One row per product with 16 declared fields, opening on id, title, url and description. The schema is published before the run, so you know the shape before you spend anything.
Do I need a shopify account or login?
No. The run works from the shopify sources you supply in the input. Nothing is posted, changed or accessed on your behalf.
What does a run cost?
The current rate is shown on the Pricing tab and is charged per row you receive, so a run that finds nothing costs close to nothing. Cap the run with the item limit when you want a predictable ceiling.
Can I try it before committing budget?
Yes. Cap the run with the item limit in the input and inspect the first rows. The cap is enforced before charging, so a trial run stays a trial.
What do I put in the input?
The staged input is already usable: startUrls, maxItems and maxSeconds. Replace the staged target with your own list when you are ready to run for real.
Are any fields required?
No field is required. Every input carries a working default, so the Actor can be started as-is and refined afterwards.
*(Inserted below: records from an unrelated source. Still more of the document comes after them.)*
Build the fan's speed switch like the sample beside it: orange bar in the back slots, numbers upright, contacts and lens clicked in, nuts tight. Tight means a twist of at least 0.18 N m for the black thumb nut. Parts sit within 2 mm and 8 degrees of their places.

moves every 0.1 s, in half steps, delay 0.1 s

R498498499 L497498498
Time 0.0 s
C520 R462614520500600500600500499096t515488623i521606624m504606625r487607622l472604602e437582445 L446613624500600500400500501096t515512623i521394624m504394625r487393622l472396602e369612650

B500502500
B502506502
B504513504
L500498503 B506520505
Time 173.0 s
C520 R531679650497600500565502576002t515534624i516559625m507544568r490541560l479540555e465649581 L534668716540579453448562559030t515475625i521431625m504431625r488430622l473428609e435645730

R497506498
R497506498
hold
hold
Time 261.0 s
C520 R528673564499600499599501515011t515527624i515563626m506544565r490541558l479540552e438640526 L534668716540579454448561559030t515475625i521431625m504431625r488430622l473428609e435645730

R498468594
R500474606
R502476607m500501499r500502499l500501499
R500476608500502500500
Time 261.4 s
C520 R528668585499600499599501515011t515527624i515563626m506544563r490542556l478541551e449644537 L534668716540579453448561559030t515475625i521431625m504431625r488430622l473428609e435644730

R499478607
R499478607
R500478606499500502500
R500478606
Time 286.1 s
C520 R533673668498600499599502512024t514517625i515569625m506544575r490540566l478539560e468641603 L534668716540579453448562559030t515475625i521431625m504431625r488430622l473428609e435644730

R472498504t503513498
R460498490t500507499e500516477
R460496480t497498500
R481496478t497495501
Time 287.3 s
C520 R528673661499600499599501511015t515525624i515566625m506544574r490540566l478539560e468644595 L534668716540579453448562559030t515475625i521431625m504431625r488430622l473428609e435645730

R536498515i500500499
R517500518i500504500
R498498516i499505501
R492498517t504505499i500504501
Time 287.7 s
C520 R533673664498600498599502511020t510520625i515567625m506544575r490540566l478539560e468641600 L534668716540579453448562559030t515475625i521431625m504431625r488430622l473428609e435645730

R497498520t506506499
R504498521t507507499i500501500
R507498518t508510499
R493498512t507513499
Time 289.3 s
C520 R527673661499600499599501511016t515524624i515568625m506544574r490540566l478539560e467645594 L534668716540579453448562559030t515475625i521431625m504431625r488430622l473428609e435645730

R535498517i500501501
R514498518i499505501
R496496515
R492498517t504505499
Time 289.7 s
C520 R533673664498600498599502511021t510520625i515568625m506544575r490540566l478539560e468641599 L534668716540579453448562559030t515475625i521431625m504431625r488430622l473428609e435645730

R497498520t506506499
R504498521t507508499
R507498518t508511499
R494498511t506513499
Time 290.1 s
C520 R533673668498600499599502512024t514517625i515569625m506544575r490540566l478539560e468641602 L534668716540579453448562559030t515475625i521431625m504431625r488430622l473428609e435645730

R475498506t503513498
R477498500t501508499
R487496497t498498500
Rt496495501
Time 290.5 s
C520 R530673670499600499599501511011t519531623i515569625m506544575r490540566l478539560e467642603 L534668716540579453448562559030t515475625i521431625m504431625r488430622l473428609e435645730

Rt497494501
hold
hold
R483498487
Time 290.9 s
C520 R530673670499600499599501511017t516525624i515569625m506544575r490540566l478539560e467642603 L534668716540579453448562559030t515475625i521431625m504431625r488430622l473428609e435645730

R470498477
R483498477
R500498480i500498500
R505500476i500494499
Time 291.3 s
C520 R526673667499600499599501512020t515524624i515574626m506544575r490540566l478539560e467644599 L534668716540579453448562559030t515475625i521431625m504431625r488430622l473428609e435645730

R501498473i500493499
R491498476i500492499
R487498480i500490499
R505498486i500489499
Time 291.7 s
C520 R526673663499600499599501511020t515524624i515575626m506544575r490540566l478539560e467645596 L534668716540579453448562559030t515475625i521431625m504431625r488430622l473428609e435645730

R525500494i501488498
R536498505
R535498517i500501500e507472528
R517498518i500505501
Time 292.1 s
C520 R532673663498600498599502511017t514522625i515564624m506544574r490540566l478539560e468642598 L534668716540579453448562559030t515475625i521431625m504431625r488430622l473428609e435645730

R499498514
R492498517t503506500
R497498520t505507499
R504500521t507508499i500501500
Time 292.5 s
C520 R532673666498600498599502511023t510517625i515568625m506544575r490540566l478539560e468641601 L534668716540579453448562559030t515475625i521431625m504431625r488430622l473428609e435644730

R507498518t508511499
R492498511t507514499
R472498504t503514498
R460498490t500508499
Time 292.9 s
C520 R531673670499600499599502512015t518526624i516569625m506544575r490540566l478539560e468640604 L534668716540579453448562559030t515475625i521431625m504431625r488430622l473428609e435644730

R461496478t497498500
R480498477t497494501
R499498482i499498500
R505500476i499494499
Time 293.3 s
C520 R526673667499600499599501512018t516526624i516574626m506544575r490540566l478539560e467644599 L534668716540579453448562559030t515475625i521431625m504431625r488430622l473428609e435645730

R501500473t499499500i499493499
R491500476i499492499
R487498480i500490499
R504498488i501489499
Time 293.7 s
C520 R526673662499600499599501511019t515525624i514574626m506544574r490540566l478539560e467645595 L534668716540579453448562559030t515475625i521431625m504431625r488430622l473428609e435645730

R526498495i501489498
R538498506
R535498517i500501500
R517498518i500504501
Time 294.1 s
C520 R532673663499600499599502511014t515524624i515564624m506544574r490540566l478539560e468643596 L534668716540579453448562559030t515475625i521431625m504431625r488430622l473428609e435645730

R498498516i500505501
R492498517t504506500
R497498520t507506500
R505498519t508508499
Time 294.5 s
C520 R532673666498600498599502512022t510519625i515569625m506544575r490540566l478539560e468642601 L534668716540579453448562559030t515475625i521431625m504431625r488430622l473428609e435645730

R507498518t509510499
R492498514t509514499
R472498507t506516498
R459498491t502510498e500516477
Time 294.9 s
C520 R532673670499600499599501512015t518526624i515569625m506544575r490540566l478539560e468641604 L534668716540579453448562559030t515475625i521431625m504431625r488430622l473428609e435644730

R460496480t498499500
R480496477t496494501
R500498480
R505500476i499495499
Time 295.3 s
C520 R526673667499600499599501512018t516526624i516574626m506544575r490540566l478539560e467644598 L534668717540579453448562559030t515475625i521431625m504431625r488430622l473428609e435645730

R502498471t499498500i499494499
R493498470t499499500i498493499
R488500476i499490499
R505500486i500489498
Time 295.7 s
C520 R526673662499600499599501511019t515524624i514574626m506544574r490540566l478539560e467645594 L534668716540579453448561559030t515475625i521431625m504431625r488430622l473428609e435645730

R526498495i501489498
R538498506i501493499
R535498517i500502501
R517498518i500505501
Do I need to configure proxies?
No. Network access is handled inside the Actor and needs no proxy configuration from you.
How fresh is the data?
Every row is collected during the run you start, not served from a cache. Re-run the same input whenever you need the current state of a shopify product.
Can I use the results commercially?
The Actor collects publicly accessible shopify information. You remain responsible for how you use it, including any privacy or contractual obligations that apply to your business.
How do I compare two runs?
Keep id and title as your join key and diff the exports. The identity fields stay stable across runs, which is what makes a comparison meaningful.
What happens if a source fails mid-run?
The run continues through the remaining sources and finishes with what it collected. Partial results are still written to the dataset rather than discarded.
Can I limit how long a run takes?
Yes. The maxItems input caps the run. Use it when you need a predictable cost and a predictable finish time.
How do I report a problem?
Open an issue on the Actor with the run ID, the input you used and the field or row that needs attention. The run ID lets the exact execution be inspected.
How is this different from Shopify Data Scraper?
Shopify Product Scraper answers one job: Compare Shopify products, offers, and identifiers.. Shopify Data Scraper covers a different question on the same platform. Run both when you need both sides.
How do I read the output without scrolling through JSON?
Open the overview view on the Output tab. 6 views ship with the Actor (overview, commerce, identity, media, engagement and timing), each grouping the fields that belong to one question.
How do I get the data into my own tools?
Export the dataset as JSON, CSV, Excel or XML, call the dataset API directly, or attach a run-finished webhook and collect the dataset reference as soon as the run ends.
Can an agent or LLM call this?
Yes. Shopify Product Scraper is exposed over MCP with the same description, no-required-field input contract and output types shown here, so an agent can select and call it without a human in the loop.
Why is a value empty on some rows?
shopify does not expose every field on every product. An absent value stays empty rather than being filled with a guess, so a row never invents a fact it did not receive.
A run returned fewer rows than I expected. Why?
The usual causes are a narrow source list, an item cap still set low, or a source that genuinely holds less than expected. Widen the input or raise the cap and run again.
Can I schedule this to run on its own?
Yes. Save the input as an Apify task and attach a schedule. Keep separate tasks when different teams need different targets or delivery paths.
Support
Use the Actor issue form for product questions, broken source routes, schema mismatches, and feedback. Include the smallest input that reproduces the problem. That is enough to locate the run and its dataset without sharing an entire working list.
Use this Actor only for data you are allowed to collect. Follow source terms, privacy law, and your own retention policy.